Os sindicatos de trabalhadores rurais, muitas vezes o único apoio aos trabalhadores ameaçados por facçõea armadas em áreas remotas, estão carentes de financiamento.
“A maioria dos nossos escritórios fechará se Bolsonaro permanecer no poder”, disse Zé Areia, da Federação dos Trabalhadores da Agricultura (Fetagri), em Ourilândia, uma vila no estado do Pará, na região amazônica. A violência contra líderes trabalhistas e comunitários aumentou no Pará desde que Bolsonaro chegou ao poder, em 2019. Areia diz que Paulino da Silva, seu colega no pequeno escritório da Fetagri em Ourilândia, foi assassinado no ano passado.
Lula, que nasceu na pobreza no vilarejo de Caetés, 240 km ao norte da Usina Santo Antônio, agora é visto como a única esperança para uma enorme faixa de trabalhadores de baixa renda nas regiões pobres no Nordeste, na Amazônia e nas favelas urbanas do Rio ou de São Paulo.
De acordo com pesquisas de opinião do Datafolha, mais de 50% dos trabalhadores que ganham R$ 2,2 mil ou menos por mês vão votar em Lula. Mas o dilema para esses trabalhadores de cana-de-açúcar – de não poderem cultivar seus próprios alimentos, mesmo trabalhando em uma economia de commodities de monocultura – reflete um dilema maior para os planejadores econômicos do PT.
’Fome em um mar de grãos’
Mais do que em qualquer outro momento desde o início do século 20, a economia brasileira é impulsionada pelas exportações de commodities, de alimentos básicos, como cereais ou carne bovina, a minérios como ferro, bem como a exploração de petróleo offshore no Atlântico.

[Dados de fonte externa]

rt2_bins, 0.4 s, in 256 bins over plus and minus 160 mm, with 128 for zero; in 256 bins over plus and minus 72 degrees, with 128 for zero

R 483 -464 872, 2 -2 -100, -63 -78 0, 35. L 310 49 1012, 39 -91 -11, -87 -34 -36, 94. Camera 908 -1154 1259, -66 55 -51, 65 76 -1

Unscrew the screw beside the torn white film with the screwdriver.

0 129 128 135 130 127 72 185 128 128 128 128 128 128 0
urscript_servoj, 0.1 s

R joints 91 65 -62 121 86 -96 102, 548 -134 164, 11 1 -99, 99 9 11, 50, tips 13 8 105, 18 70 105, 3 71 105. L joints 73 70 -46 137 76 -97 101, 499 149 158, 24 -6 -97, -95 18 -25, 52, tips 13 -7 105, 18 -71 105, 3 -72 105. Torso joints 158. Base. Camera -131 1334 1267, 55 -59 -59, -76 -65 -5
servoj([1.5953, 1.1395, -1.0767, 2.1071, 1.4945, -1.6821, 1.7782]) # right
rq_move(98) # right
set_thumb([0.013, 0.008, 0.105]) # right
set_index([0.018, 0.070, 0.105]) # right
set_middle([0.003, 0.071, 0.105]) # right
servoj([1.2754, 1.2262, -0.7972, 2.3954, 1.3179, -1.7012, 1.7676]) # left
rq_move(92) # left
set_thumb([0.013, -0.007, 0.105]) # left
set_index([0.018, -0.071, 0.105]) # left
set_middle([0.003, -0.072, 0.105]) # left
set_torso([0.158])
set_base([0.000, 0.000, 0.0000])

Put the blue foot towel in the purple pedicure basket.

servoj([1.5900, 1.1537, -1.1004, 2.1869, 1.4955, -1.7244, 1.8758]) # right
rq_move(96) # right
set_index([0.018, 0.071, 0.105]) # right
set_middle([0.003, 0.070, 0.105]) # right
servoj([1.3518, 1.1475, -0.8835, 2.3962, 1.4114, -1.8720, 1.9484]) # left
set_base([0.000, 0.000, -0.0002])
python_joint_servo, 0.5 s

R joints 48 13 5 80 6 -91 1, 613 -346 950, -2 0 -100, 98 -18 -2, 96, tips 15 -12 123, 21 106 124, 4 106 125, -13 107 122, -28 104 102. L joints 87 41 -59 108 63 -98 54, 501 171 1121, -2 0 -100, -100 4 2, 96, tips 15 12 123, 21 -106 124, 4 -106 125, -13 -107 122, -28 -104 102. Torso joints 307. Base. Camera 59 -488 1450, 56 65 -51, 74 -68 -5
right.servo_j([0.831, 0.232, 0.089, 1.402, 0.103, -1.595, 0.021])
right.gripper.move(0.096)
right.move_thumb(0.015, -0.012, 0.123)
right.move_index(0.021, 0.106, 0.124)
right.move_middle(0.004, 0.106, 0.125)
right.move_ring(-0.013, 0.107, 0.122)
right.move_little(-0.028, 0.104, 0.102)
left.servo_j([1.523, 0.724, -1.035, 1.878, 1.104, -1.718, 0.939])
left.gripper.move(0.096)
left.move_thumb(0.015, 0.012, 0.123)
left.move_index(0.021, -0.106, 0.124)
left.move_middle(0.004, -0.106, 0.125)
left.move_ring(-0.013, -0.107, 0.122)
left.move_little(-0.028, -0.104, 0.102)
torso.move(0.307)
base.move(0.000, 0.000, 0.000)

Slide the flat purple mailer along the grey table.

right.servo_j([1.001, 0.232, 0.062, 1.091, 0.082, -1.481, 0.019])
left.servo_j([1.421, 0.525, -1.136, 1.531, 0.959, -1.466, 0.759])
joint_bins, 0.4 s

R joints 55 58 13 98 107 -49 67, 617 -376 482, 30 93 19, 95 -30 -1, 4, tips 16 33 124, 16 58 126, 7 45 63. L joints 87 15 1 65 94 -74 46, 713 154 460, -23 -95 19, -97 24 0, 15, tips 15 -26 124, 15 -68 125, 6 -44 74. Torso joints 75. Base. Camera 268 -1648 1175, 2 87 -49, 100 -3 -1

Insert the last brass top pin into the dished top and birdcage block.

As exportações de soja, milho, algodão e açúcar impulsionam os lucros do agronegócio, especialmente em estados como Mato Grosso, um reduto de Bolsonaro no Centro-Oeste, onde novas “cidades da soja” estão sendo construídas às margens da floresta amazônica.
A disparada dos preços internacionais das commodities, exacerbada pela invasão da Ucrânia pela Rússia, se traduziu em enormes lucros para grandes produtores de soja, comerciantes de commodities como Cargill e Bunge e fundos de ações globais.
Mas os pequenos produtores estão sendo pressionados, o investimento nas indústrias manufatureiras está estagnado e a maioria da população é gravemente atingida pelo aumento dos preços dos alimentos. “Estamos vendo fome em um mar de grãos”, disse Luiz Alberto Melchert, economista brasileiro especializado em agronegócio.